MAPS is excited to publish a quarterly newsletter that centers critical articles written by those currently imprisoned. The first issue opens with an introduction to the goals and the framework of the publication, which can also be seen below.
To download the newsletter, follow these links:
The Opening Statement Fall 2018
The Opening Statement Summer 2018
The Opening Statement Spring 2018
The Opening Statement Winter 2018
The Opening Statement Fall 2017
The Opening Statement Summer 2017
The Opening Statement Spring 2017
THE OPENING STATEMENT provides a framework to foster a broad and continuing dialogue among prisoners, their family and friends, abolitionists, social justice activists and all interested parties in order to find more effective ways to challenge the practice of caging people for part or all of their lives, and to promote social justice through education and dialogue.
The goal of THE OPENING STATEMENT is to assist in developing the critical analytical tools necessary to understand the system of imprisonment, our socialization to it, and to develop a sense of agency and capacity to interrupt imprisonment patterns.
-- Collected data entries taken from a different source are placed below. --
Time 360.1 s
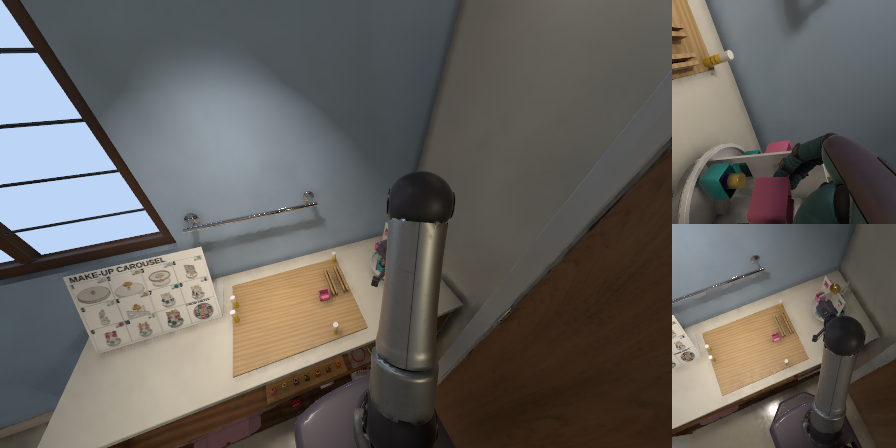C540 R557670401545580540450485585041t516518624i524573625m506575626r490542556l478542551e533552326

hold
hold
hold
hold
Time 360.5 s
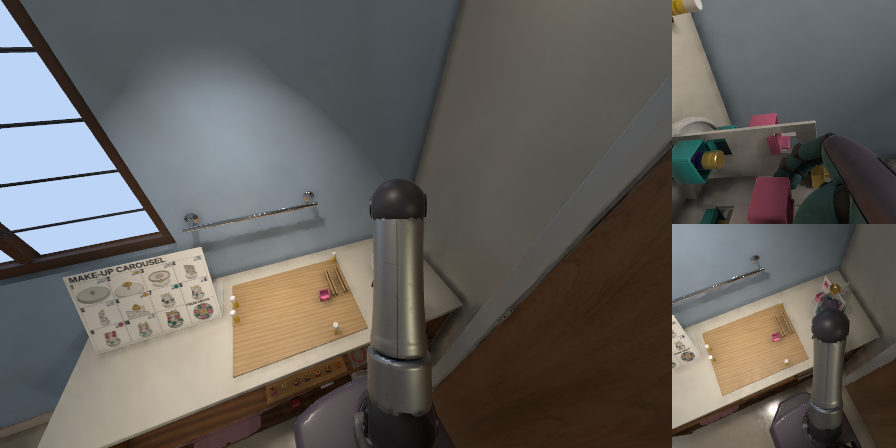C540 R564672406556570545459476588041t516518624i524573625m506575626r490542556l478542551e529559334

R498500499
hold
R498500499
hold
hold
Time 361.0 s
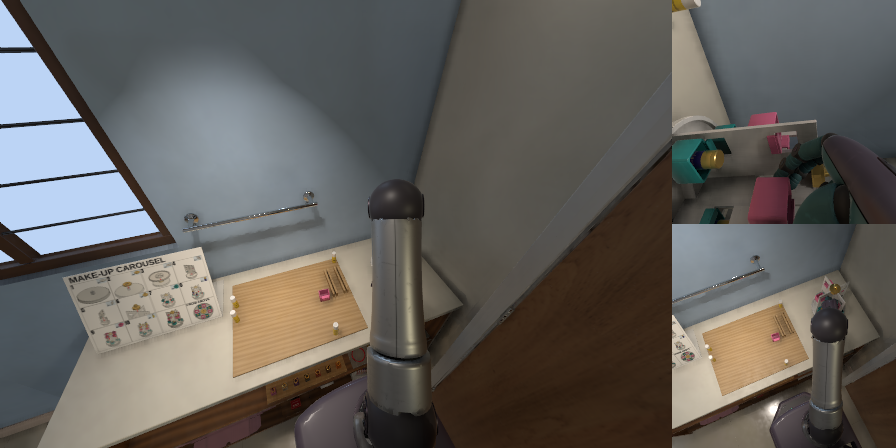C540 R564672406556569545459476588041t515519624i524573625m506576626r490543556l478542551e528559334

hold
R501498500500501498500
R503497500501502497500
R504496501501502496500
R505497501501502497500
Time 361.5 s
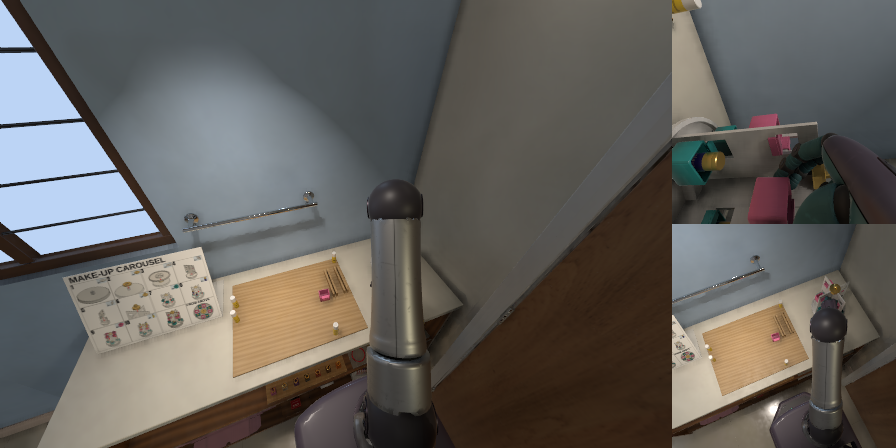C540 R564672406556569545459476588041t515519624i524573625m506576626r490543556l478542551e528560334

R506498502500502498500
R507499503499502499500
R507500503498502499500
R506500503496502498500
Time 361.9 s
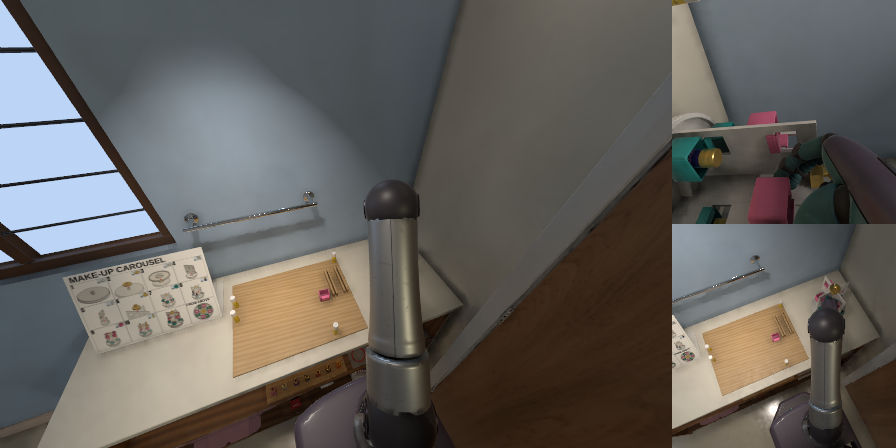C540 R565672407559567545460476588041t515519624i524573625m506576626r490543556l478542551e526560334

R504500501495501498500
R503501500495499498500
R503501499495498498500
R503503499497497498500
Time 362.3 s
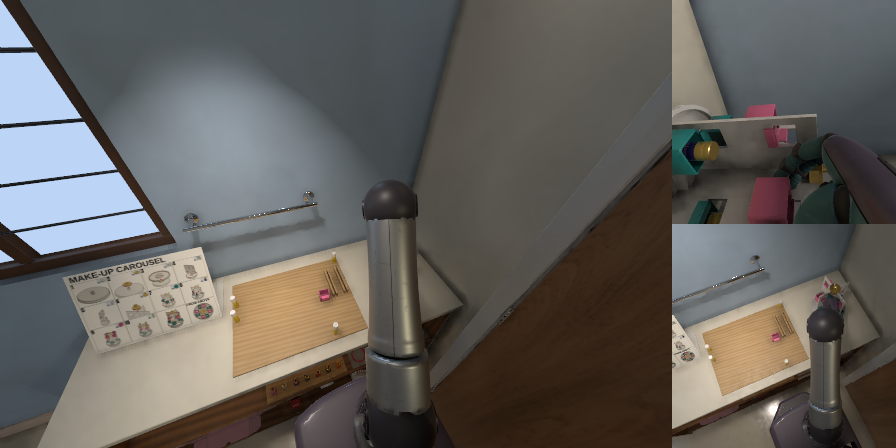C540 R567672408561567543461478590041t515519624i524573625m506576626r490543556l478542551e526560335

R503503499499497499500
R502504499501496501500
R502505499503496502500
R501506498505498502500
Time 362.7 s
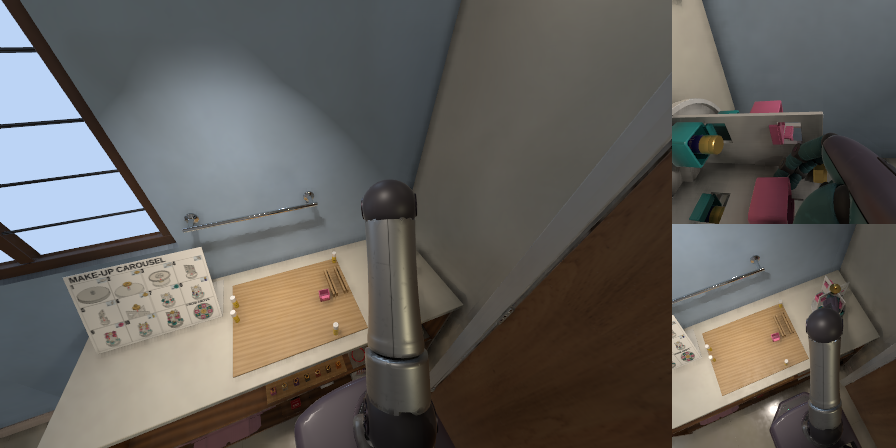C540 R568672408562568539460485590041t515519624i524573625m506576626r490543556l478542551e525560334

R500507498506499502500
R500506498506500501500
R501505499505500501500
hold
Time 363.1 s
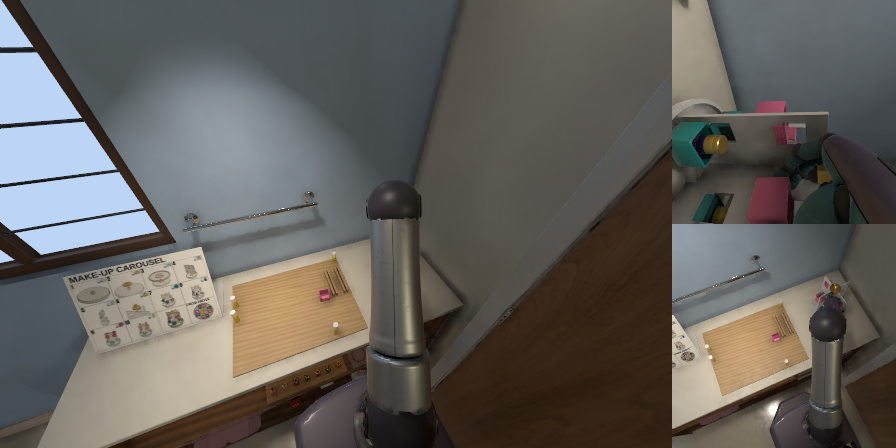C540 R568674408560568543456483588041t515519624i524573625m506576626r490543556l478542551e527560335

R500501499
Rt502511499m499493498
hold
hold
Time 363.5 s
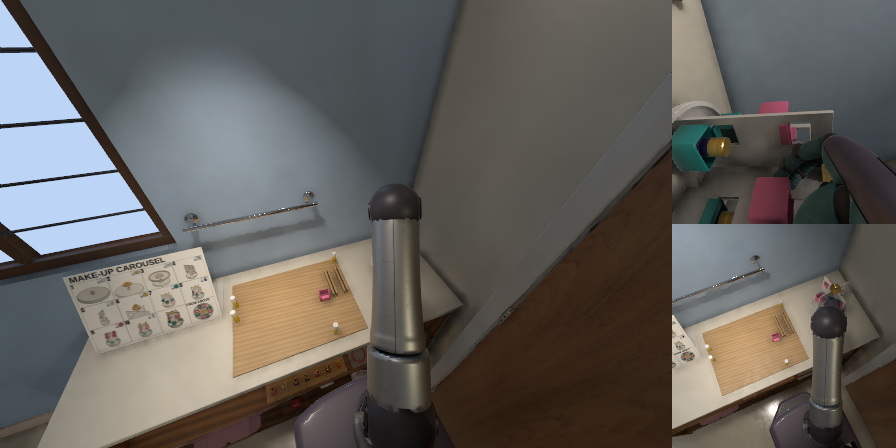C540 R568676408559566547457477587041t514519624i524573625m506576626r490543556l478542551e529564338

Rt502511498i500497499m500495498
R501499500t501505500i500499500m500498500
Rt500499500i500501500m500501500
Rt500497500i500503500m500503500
THE OPENING STATEMENT realizes that developing the critical and analytical tools necessary to begin the process of abolishing imprisonment is no simple feat. For this reason, we need resources so that we can understand how it operates at individual, cultural, and institutional levels, historically and in the present.
To that end, THE OPENING STATEMENT facilitates dialogue to help those on the inside and those on the outside make sense of and, hopefully, act more effectively against the pervasive idea, woven throughout social institutions as well as embedded within individual consciousness, that imprisonment is natural and necessary – when it is not.
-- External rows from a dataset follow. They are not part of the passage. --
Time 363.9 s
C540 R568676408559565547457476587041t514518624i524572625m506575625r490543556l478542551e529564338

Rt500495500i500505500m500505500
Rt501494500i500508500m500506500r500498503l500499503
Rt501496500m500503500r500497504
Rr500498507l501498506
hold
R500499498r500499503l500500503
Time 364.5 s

THE OPENING STATEMENT is the first step in making the connection between awareness and action, i.e., acquire a language to critically understand the tensions, contradictions, fears, doubts, hopes, and “deferred dreams” that are part and parcel of living in confinement. The first step is placing the experiences of prisoners in a larger socio-economic political framework. We must have a correct understanding of our social position before we can move to higher, more secure and effective, stages of action. The first step, but not the last.